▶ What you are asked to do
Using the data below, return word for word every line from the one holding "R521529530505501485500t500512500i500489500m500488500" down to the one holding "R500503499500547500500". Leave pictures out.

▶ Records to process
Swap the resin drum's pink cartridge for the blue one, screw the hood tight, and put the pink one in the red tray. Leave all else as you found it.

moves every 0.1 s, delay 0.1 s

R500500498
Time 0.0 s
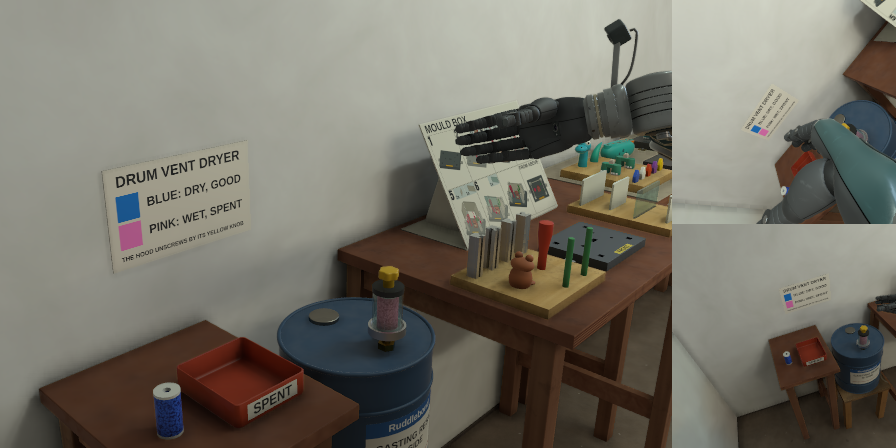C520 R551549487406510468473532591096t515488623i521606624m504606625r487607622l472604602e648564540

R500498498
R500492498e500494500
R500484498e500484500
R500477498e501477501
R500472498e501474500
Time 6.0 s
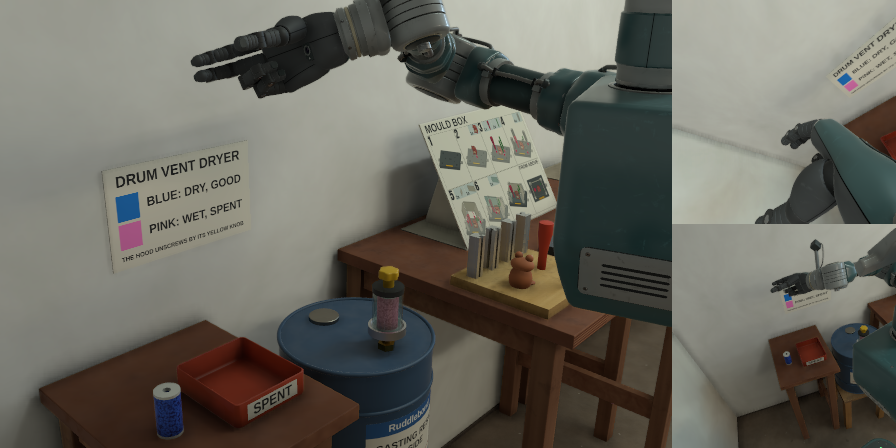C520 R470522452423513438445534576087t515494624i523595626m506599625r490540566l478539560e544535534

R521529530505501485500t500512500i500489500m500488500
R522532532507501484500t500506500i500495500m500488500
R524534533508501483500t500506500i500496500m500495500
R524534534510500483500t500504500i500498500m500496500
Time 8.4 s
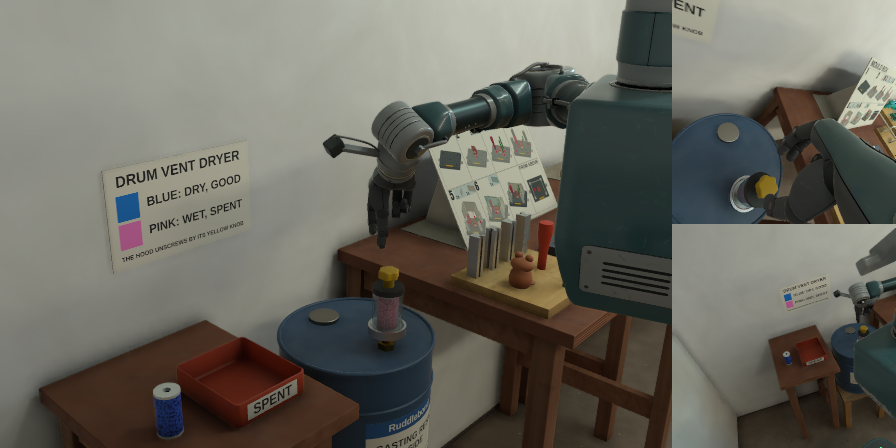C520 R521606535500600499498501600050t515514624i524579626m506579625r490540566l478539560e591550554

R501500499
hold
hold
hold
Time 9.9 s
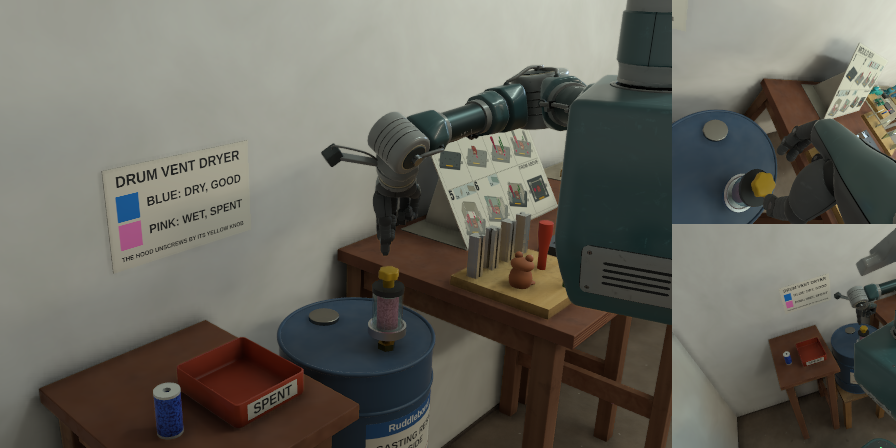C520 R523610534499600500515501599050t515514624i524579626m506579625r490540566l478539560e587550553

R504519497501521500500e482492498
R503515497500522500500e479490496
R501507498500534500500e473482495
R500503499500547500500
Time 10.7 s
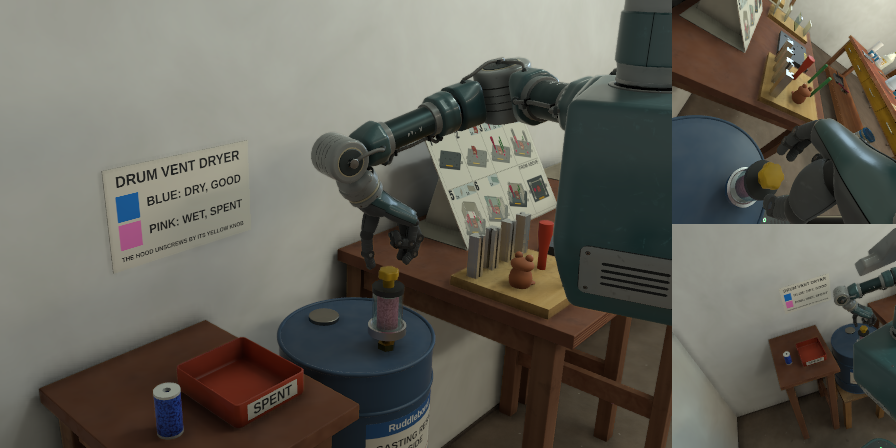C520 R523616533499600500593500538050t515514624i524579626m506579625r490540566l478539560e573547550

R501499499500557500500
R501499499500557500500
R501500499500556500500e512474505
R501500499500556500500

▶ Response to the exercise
R521529530505501485500t500512500i500489500m500488500
R522532532507501484500t500506500i500495500m500488500
R524534533508501483500t500506500i500496500m500495500
R524534534510500483500t500504500i500498500m500496500
Time 8.4 s
C520 R521606535500600499498501600050t515514624i524579626m506579625r490540566l478539560e591550554

R501500499
hold
hold
hold
Time 9.9 s
C520 R523610534499600500515501599050t515514624i524579626m506579625r490540566l478539560e587550553

R504519497501521500500e482492498
R503515497500522500500e479490496
R501507498500534500500e473482495
R500503499500547500500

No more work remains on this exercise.